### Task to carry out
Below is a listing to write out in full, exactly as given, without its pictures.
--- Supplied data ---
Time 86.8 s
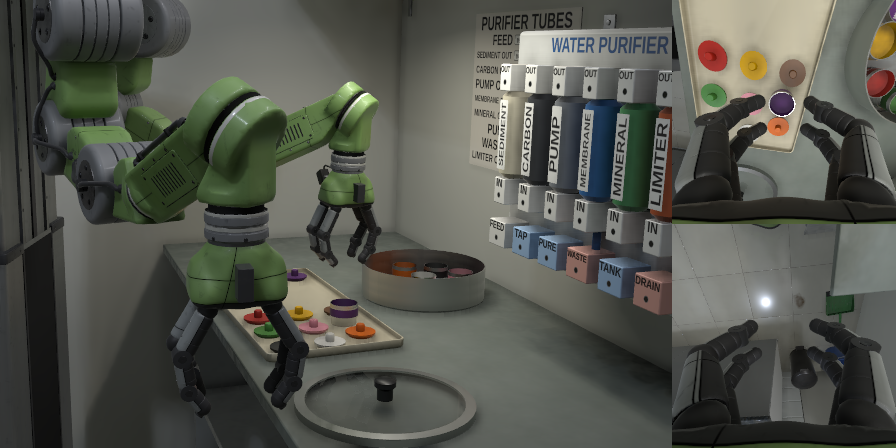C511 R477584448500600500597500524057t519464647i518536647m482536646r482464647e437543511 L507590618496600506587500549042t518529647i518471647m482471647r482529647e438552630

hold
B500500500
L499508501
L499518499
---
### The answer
Time 86.8 s
C511 R477584448500600500597500524057t519464647i518536647m482536646r482464647e437543511 L507590618496600506587500549042t518529647i518471647m482471647r482529647e438552630

hold
B500500500
L499508501
L499518499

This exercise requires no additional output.